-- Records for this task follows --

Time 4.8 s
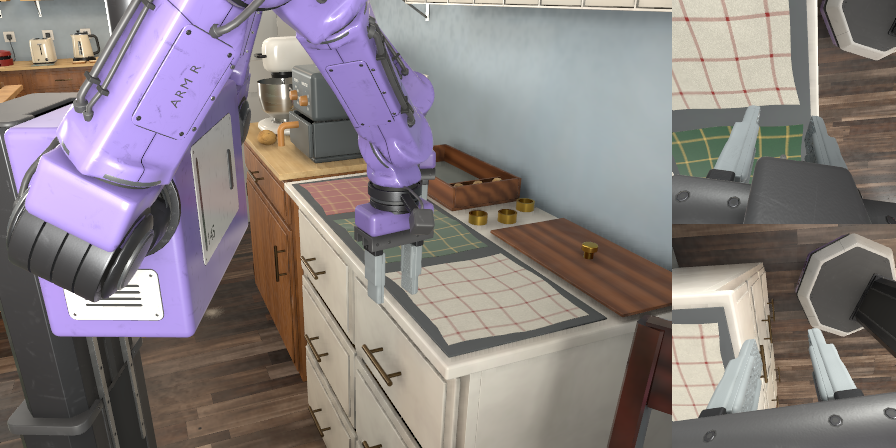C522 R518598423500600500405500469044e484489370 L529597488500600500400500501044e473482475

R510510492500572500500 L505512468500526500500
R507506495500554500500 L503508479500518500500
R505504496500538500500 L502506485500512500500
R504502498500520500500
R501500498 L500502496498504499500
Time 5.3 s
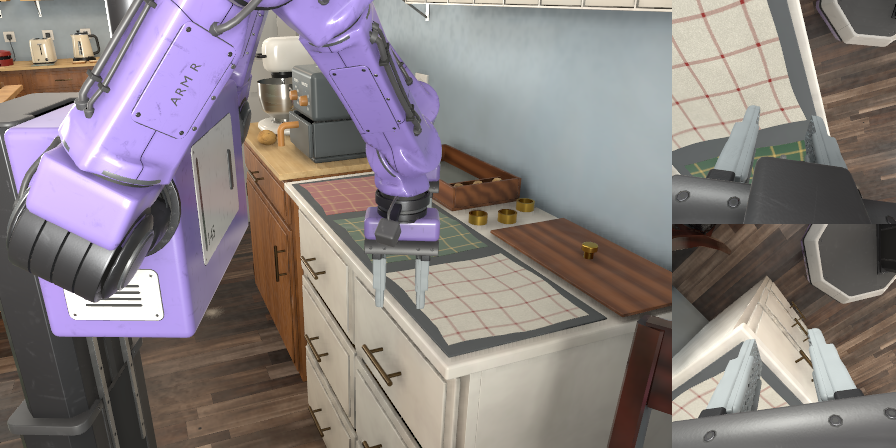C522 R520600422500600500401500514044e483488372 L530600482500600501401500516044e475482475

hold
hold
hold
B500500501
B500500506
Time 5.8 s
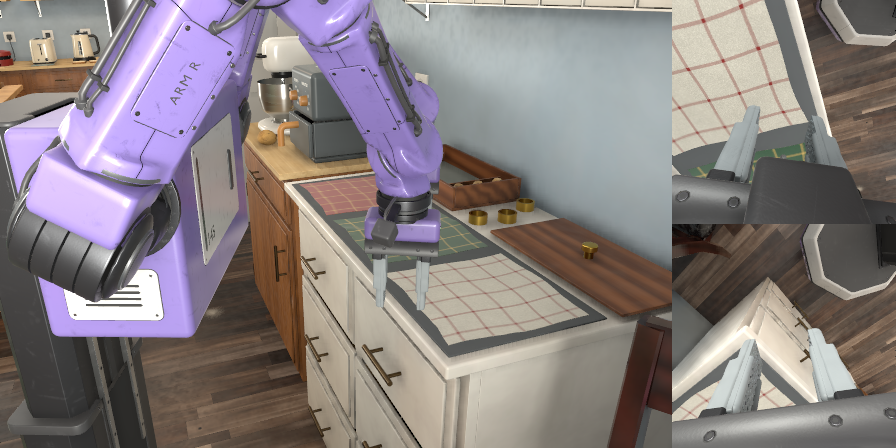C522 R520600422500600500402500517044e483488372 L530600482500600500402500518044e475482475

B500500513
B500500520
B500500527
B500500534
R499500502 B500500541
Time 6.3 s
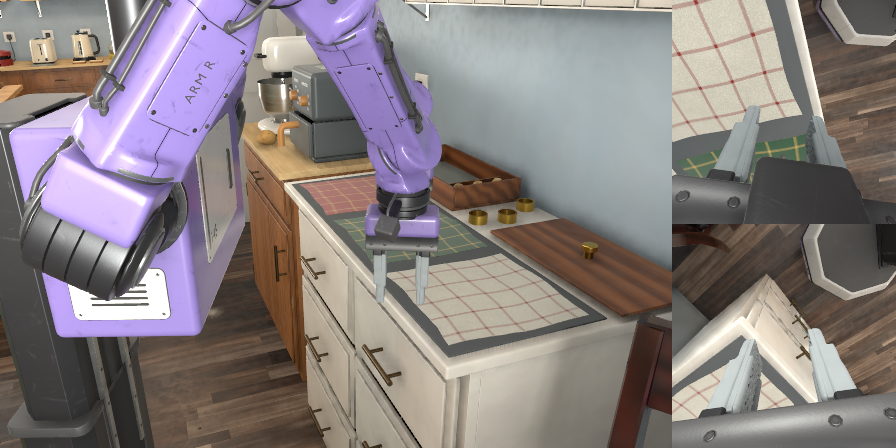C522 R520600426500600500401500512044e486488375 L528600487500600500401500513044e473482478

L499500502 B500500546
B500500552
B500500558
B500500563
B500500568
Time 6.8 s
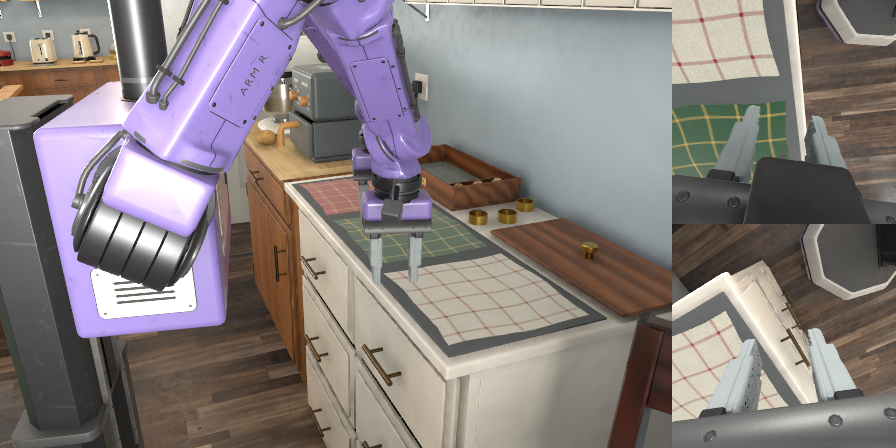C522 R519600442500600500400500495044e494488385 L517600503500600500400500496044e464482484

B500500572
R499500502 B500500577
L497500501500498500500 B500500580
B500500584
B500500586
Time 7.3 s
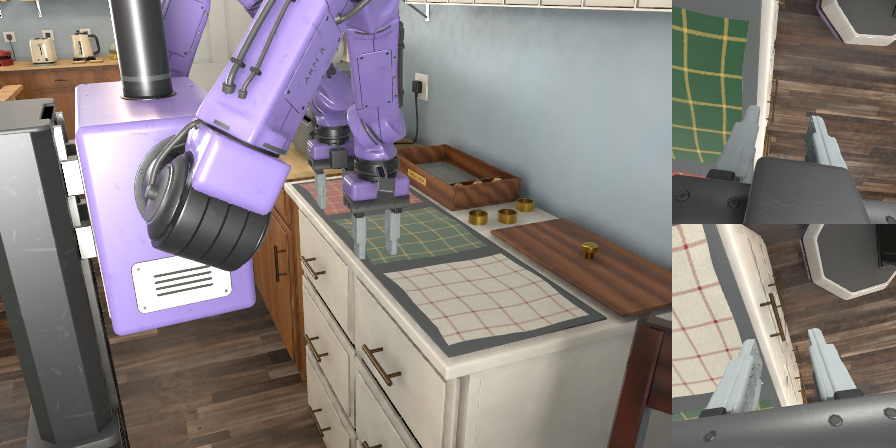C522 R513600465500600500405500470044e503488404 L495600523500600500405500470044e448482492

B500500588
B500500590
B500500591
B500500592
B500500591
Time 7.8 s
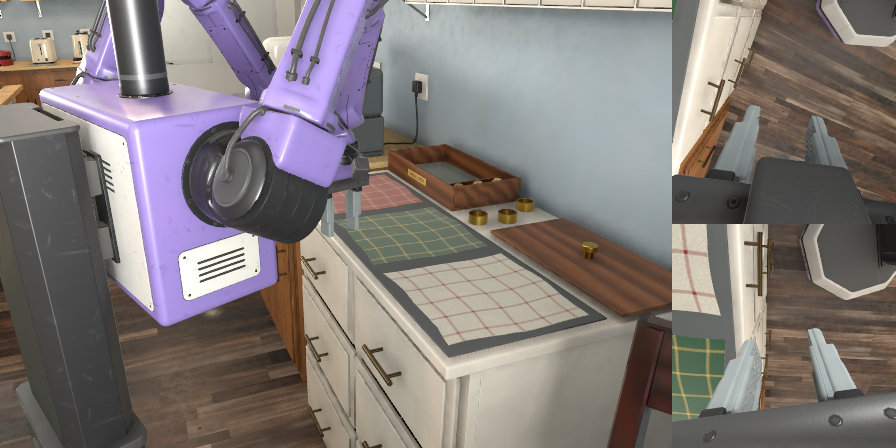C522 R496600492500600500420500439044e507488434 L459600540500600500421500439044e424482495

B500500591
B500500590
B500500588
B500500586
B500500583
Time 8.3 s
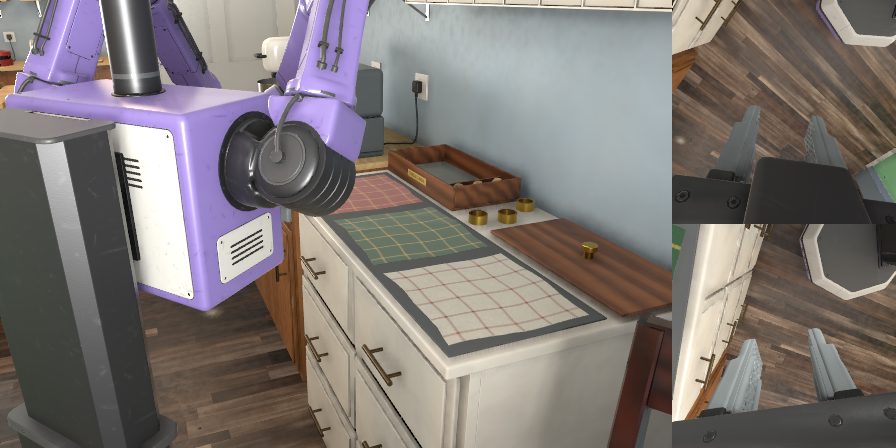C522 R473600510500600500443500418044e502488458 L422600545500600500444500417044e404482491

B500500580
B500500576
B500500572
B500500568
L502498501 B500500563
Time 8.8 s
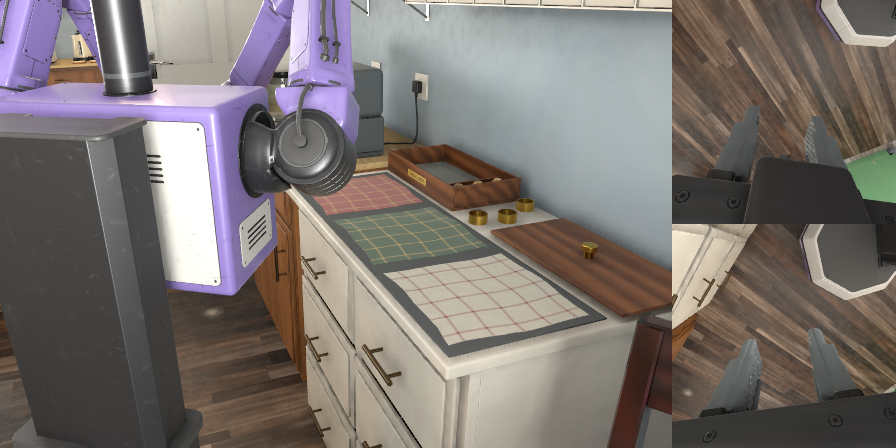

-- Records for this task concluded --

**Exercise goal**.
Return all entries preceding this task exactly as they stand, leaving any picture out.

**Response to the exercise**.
Time 4.8 s
C522 R518598423500600500405500469044e484489370 L529597488500600500400500501044e473482475

R510510492500572500500 L505512468500526500500
R507506495500554500500 L503508479500518500500
R505504496500538500500 L502506485500512500500
R504502498500520500500
R501500498 L500502496498504499500
Time 5.3 s
C522 R520600422500600500401500514044e483488372 L530600482500600501401500516044e475482475

hold
hold
hold
B500500501
B500500506
Time 5.8 s
C522 R520600422500600500402500517044e483488372 L530600482500600500402500518044e475482475

B500500513
B500500520
B500500527
B500500534
R499500502 B500500541
Time 6.3 s
C522 R520600426500600500401500512044e486488375 L528600487500600500401500513044e473482478

L499500502 B500500546
B500500552
B500500558
B500500563
B500500568
Time 6.8 s
C522 R519600442500600500400500495044e494488385 L517600503500600500400500496044e464482484

B500500572
R499500502 B500500577
L497500501500498500500 B500500580
B500500584
B500500586
Time 7.3 s
C522 R513600465500600500405500470044e503488404 L495600523500600500405500470044e448482492

B500500588
B500500590
B500500591
B500500592
B500500591
Time 7.8 s
C522 R496600492500600500420500439044e507488434 L459600540500600500421500439044e424482495

B500500591
B500500590
B500500588
B500500586
B500500583
Time 8.3 s
C522 R473600510500600500443500418044e502488458 L422600545500600500444500417044e404482491

B500500580
B500500576
B500500572
B500500568
L502498501 B500500563
Time 8.8 s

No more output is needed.